SANDERS: But what my parents did accomplish is they were able to send both of their sons to college. We were the first in the family. So I know something about economic anxiety and living in a family does not have sufficient income.

And that is why I am pledged, if elected president of the United States, to bring about a political revolution where millions of people begin to stand up and finally say enough is enough, this great country and our government belong to all of us, not just a handful of billionaires. Thank you very much.

(APPLAUSE)

RADDATZ: Governor O'Malley?

Martha, thank you. I want to thank all of the people who have tuned in tonight. I want to thank the great people of New Hampshire, where despite all of the cynicism about big money and big banks taking over our politics, here in New Hampshire, the individual matters.

You know, my wife Katie and I have four terrific kids, and like you, there's probably nothing we wouldn't do to give them a future that's safer, that's healthier, where they have more opportunity than our parents and grandparents gave to us. Tonight, what you listened to was a healthy exchange of ideas about how we'd do that, that which we have always proven, the capacity to do better than any nation in the world, to take actions that include more of our people more fully in the economic, social and political life of our country.

When you listened to the Republican debate the other night, you heard a lot of anger and you had a lot of fear. Well, they can have their anger and they can have their fear, but anger and fear never built America. We build our country by adopting wage and labor policies, including comprehensive immigration reform with a pathway of citizenship for all. We do it by investing in our country, by investing in infrastructure, by investing in the skills and the talents of our people with debt-free college, and we can do it again.

And we also create a better future for our kids when we square our shoulders to the great challenges of our times, whether it's terror trying to undermine our values or Republican presidential candidates trying to get us to surrender our freedoms and our values in the face of this threat.

The other big challenge we have is climate change. The greatest business opportunity to come to the United States of America in 100 years. We need to embrace this. I have put forward a plan that does this, that moves us to 100 percent clean electric grid by 2050. Join this campaign for the future. New leadership is what our country needs to move us out of these divided and polarized times. Thank you.

MUIR: Governor, thank you.

(APPLAUSE)

Secretary Clinton?

CLINTON: On January 20th, 2017, the next president of the United States will walk into the White House. If, heaven forbid, that next president is a Republican, I think it's pretty clear we know what will happen. A lot of the rights that have been won over years, from women's rights to voter rights to gay rights to worker rights, will be at risk.

Social Security, which Republicans call a Ponzi scheme, may face privatization. Our vets may see the V.A. hospital that needs to be improved and made better for them turned over to privatization. Planned Parenthood will be defunded. The list goes on because the differences are so stark.

You know, everybody says every election's important, and there's truth to that. This is a watershed election. I know how important it is that we have a Democrat succeed President Obama in the White House. And I will do all that I can in this campaign to reach out and explain what I stand for and what I will do as president.

You know, I became a grandmother 15 months ago, and so I spent a lot of time thinking about my granddaughter's future.

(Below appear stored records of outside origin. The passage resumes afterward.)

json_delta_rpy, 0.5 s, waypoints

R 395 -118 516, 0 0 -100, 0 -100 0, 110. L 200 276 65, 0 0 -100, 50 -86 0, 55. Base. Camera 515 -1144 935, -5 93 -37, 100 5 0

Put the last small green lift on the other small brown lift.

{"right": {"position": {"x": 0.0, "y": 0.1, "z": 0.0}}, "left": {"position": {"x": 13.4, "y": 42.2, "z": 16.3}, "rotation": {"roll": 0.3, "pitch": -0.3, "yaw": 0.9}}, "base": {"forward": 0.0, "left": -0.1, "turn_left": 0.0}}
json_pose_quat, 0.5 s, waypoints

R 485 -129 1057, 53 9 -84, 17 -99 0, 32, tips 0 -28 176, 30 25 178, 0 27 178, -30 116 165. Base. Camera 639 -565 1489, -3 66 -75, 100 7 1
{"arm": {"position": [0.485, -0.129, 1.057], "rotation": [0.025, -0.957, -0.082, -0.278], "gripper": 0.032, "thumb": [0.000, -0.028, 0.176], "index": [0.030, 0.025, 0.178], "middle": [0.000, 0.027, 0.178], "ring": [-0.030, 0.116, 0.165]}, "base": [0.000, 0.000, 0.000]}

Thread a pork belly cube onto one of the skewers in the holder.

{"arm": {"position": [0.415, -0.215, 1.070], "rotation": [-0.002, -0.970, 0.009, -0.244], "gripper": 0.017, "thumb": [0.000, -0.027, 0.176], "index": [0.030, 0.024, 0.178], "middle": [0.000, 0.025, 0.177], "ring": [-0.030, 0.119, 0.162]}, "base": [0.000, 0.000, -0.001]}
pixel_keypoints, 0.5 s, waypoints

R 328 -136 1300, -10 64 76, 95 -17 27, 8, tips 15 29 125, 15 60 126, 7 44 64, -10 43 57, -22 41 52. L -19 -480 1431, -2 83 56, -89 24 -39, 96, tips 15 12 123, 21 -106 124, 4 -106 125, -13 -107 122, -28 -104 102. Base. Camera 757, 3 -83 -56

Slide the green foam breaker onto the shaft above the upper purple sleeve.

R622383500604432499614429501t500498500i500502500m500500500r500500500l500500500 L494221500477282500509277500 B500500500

But as president, I will spend even more time thinking about the futures of all the kids and the grandchildren in this country because I want to make sure every single child has a chance to live up to his or her God-given potential. If you will join me in this campaign, we will make that a mission. Thank you, good night and may the force be with you.

(APPLAUSE)

MUIR: Thank you to the candidates tonight. Thank you to the audience here in New Hampshire here at St. Anselm. And thank you to the audience at home. We wish all of you at home a happy and safe holiday week ahead and we wish all the candidates a happy and safe holiday with your families.